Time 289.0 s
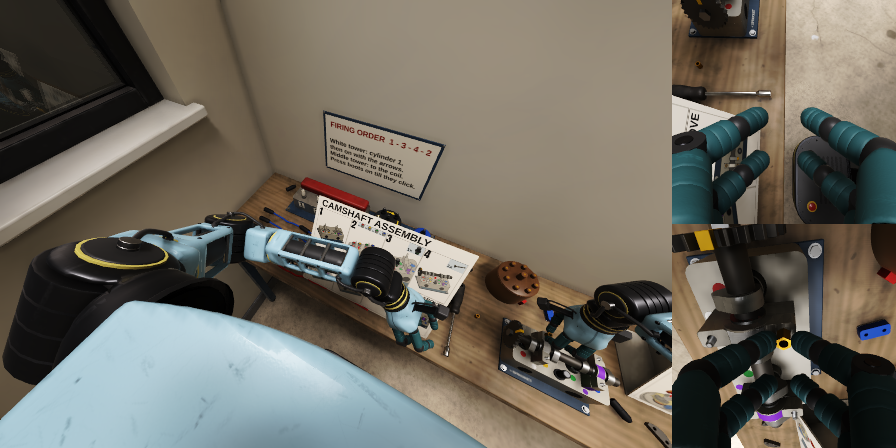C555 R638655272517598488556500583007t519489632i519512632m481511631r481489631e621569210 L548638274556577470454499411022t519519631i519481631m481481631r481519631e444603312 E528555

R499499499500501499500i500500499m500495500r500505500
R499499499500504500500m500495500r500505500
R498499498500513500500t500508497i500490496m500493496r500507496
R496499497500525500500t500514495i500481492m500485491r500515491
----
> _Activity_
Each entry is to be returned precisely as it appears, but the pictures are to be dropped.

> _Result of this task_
Time 289.0 s
C555 R638655272517598488556500583007t519489632i519512632m481511631r481489631e621569210 L548638274556577470454499411022t519519631i519481631m481481631r481519631e444603312 E528555

R499499499500501499500i500500499m500495500r500505500
R499499499500504500500m500495500r500505500
R498499498500513500500t500508497i500490496m500493496r500507496
R496499497500525500500t500514495i500481492m500485491r500515491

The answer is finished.